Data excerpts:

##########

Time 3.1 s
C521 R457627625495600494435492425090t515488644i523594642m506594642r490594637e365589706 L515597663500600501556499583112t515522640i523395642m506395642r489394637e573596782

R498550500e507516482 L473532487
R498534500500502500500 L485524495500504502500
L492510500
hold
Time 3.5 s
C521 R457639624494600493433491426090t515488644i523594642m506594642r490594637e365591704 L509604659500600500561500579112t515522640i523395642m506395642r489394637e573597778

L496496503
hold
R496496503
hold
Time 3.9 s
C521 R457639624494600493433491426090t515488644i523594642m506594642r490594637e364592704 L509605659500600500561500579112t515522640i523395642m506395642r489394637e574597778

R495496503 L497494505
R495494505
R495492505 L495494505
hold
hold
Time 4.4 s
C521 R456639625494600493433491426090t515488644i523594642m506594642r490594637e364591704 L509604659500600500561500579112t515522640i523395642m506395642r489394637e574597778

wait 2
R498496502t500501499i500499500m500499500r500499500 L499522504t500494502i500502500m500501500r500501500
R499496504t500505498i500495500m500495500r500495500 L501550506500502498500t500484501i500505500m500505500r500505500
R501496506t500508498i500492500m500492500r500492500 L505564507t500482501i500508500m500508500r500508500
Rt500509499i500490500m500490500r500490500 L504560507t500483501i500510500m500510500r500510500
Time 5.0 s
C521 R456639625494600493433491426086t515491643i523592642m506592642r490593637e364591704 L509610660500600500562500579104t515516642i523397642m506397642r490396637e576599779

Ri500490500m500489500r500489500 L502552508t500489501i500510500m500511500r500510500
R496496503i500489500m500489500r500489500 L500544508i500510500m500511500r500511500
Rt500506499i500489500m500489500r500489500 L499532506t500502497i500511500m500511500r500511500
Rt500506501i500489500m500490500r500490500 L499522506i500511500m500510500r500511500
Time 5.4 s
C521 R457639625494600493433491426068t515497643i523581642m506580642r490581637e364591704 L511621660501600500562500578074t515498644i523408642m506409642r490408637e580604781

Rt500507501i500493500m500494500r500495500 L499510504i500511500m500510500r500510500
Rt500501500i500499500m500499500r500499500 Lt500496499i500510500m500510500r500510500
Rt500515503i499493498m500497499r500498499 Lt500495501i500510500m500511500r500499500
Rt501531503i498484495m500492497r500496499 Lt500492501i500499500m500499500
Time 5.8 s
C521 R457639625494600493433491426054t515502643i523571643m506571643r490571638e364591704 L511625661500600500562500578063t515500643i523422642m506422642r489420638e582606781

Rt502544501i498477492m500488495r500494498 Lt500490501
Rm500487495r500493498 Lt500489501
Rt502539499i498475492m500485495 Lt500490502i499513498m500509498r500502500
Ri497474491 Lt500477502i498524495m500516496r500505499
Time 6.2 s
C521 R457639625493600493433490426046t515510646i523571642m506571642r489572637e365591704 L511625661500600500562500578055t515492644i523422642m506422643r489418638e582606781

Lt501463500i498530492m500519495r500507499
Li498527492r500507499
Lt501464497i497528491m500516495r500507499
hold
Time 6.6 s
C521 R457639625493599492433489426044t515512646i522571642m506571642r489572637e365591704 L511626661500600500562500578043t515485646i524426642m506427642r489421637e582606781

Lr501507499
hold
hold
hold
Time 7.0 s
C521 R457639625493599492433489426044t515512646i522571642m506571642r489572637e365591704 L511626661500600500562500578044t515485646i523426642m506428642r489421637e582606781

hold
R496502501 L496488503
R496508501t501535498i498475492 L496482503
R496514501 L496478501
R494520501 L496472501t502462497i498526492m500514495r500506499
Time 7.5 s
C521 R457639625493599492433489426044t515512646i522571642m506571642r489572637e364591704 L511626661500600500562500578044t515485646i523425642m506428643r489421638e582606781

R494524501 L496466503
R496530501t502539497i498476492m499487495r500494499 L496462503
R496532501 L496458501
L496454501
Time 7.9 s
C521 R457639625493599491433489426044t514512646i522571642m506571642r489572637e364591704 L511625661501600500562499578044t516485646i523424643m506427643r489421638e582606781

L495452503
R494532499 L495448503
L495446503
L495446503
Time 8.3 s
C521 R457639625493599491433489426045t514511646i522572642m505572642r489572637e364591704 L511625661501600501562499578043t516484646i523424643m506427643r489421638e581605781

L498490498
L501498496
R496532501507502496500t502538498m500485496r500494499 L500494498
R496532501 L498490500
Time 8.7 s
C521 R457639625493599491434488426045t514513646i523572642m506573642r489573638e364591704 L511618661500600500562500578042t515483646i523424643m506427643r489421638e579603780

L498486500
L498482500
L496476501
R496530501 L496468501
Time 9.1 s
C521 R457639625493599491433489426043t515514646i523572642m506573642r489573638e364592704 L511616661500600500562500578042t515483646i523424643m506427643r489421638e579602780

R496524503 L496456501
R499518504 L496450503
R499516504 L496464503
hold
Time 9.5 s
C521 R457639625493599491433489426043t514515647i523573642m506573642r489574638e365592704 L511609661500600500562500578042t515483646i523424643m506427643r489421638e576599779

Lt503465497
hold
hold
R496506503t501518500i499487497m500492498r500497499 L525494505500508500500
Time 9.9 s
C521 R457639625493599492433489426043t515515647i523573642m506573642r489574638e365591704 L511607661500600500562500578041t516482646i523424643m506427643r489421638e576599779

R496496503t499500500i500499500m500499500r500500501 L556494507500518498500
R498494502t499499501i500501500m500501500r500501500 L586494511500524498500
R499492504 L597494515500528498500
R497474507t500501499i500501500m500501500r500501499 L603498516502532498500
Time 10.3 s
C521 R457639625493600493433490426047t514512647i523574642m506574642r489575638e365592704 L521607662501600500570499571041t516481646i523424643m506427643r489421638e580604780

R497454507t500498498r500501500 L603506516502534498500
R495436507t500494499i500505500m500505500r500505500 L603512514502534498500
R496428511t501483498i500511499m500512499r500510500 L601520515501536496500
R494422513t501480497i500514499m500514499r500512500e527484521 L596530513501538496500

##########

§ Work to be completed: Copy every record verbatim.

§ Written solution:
Time 3.1 s
C521 R457627625495600494435492425090t515488644i523594642m506594642r490594637e365589706 L515597663500600501556499583112t515522640i523395642m506395642r489394637e573596782

R498550500e507516482 L473532487
R498534500500502500500 L485524495500504502500
L492510500
hold
Time 3.5 s
C521 R457639624494600493433491426090t515488644i523594642m506594642r490594637e365591704 L509604659500600500561500579112t515522640i523395642m506395642r489394637e573597778

L496496503
hold
R496496503
hold
Time 3.9 s
C521 R457639624494600493433491426090t515488644i523594642m506594642r490594637e364592704 L509605659500600500561500579112t515522640i523395642m506395642r489394637e574597778

R495496503 L497494505
R495494505
R495492505 L495494505
hold
hold
Time 4.4 s
C521 R456639625494600493433491426090t515488644i523594642m506594642r490594637e364591704 L509604659500600500561500579112t515522640i523395642m506395642r489394637e574597778

wait 2
R498496502t500501499i500499500m500499500r500499500 L499522504t500494502i500502500m500501500r500501500
R499496504t500505498i500495500m500495500r500495500 L501550506500502498500t500484501i500505500m500505500r500505500
R501496506t500508498i500492500m500492500r500492500 L505564507t500482501i500508500m500508500r500508500
Rt500509499i500490500m500490500r500490500 L504560507t500483501i500510500m500510500r500510500
Time 5.0 s
C521 R456639625494600493433491426086t515491643i523592642m506592642r490593637e364591704 L509610660500600500562500579104t515516642i523397642m506397642r490396637e576599779

Ri500490500m500489500r500489500 L502552508t500489501i500510500m500511500r500510500
R496496503i500489500m500489500r500489500 L500544508i500510500m500511500r500511500
Rt500506499i500489500m500489500r500489500 L499532506t500502497i500511500m500511500r500511500
Rt500506501i500489500m500490500r500490500 L499522506i500511500m500510500r500511500
Time 5.4 s
C521 R457639625494600493433491426068t515497643i523581642m506580642r490581637e364591704 L511621660501600500562500578074t515498644i523408642m506409642r490408637e580604781

Rt500507501i500493500m500494500r500495500 L499510504i500511500m500510500r500510500
Rt500501500i500499500m500499500r500499500 Lt500496499i500510500m500510500r500510500
Rt500515503i499493498m500497499r500498499 Lt500495501i500510500m500511500r500499500
Rt501531503i498484495m500492497r500496499 Lt500492501i500499500m500499500
Time 5.8 s
C521 R457639625494600493433491426054t515502643i523571643m506571643r490571638e364591704 L511625661500600500562500578063t515500643i523422642m506422642r489420638e582606781

Rt502544501i498477492m500488495r500494498 Lt500490501
Rm500487495r500493498 Lt500489501
Rt502539499i498475492m500485495 Lt500490502i499513498m500509498r500502500
Ri497474491 Lt500477502i498524495m500516496r500505499
Time 6.2 s
C521 R457639625493600493433490426046t515510646i523571642m506571642r489572637e365591704 L511625661500600500562500578055t515492644i523422642m506422643r489418638e582606781

Lt501463500i498530492m500519495r500507499
Li498527492r500507499
Lt501464497i497528491m500516495r500507499
hold
Time 6.6 s
C521 R457639625493599492433489426044t515512646i522571642m506571642r489572637e365591704 L511626661500600500562500578043t515485646i524426642m506427642r489421637e582606781

Lr501507499
hold
hold
hold
Time 7.0 s
C521 R457639625493599492433489426044t515512646i522571642m506571642r489572637e365591704 L511626661500600500562500578044t515485646i523426642m506428642r489421637e582606781

hold
R496502501 L496488503
R496508501t501535498i498475492 L496482503
R496514501 L496478501
R494520501 L496472501t502462497i498526492m500514495r500506499
Time 7.5 s
C521 R457639625493599492433489426044t515512646i522571642m506571642r489572637e364591704 L511626661500600500562500578044t515485646i523425642m506428643r489421638e582606781

R494524501 L496466503
R496530501t502539497i498476492m499487495r500494499 L496462503
R496532501 L496458501
L496454501
Time 7.9 s
C521 R457639625493599491433489426044t514512646i522571642m506571642r489572637e364591704 L511625661501600500562499578044t516485646i523424643m506427643r489421638e582606781

L495452503
R494532499 L495448503
L495446503
L495446503
Time 8.3 s
C521 R457639625493599491433489426045t514511646i522572642m505572642r489572637e364591704 L511625661501600501562499578043t516484646i523424643m506427643r489421638e581605781

L498490498
L501498496
R496532501507502496500t502538498m500485496r500494499 L500494498
R496532501 L498490500
Time 8.7 s
C521 R457639625493599491434488426045t514513646i523572642m506573642r489573638e364591704 L511618661500600500562500578042t515483646i523424643m506427643r489421638e579603780

L498486500
L498482500
L496476501
R496530501 L496468501
Time 9.1 s
C521 R457639625493599491433489426043t515514646i523572642m506573642r489573638e364592704 L511616661500600500562500578042t515483646i523424643m506427643r489421638e579602780

R496524503 L496456501
R499518504 L496450503
R499516504 L496464503
hold
Time 9.5 s
C521 R457639625493599491433489426043t514515647i523573642m506573642r489574638e365592704 L511609661500600500562500578042t515483646i523424643m506427643r489421638e576599779

Lt503465497
hold
hold
R496506503t501518500i499487497m500492498r500497499 L525494505500508500500
Time 9.9 s
C521 R457639625493599492433489426043t515515647i523573642m506573642r489574638e365591704 L511607661500600500562500578041t516482646i523424643m506427643r489421638e576599779

R496496503t499500500i500499500m500499500r500500501 L556494507500518498500
R498494502t499499501i500501500m500501500r500501500 L586494511500524498500
R499492504 L597494515500528498500
R497474507t500501499i500501500m500501500r500501499 L603498516502532498500
Time 10.3 s
C521 R457639625493600493433490426047t514512647i523574642m506574642r489575638e365592704 L521607662501600500570499571041t516481646i523424643m506427643r489421638e580604780

R497454507t500498498r500501500 L603506516502534498500
R495436507t500494499i500505500m500505500r500505500 L603512514502534498500
R496428511t501483498i500511499m500512499r500510500 L601520515501536496500
R494422513t501480497i500514499m500514499r500512500e527484521 L596530513501538496500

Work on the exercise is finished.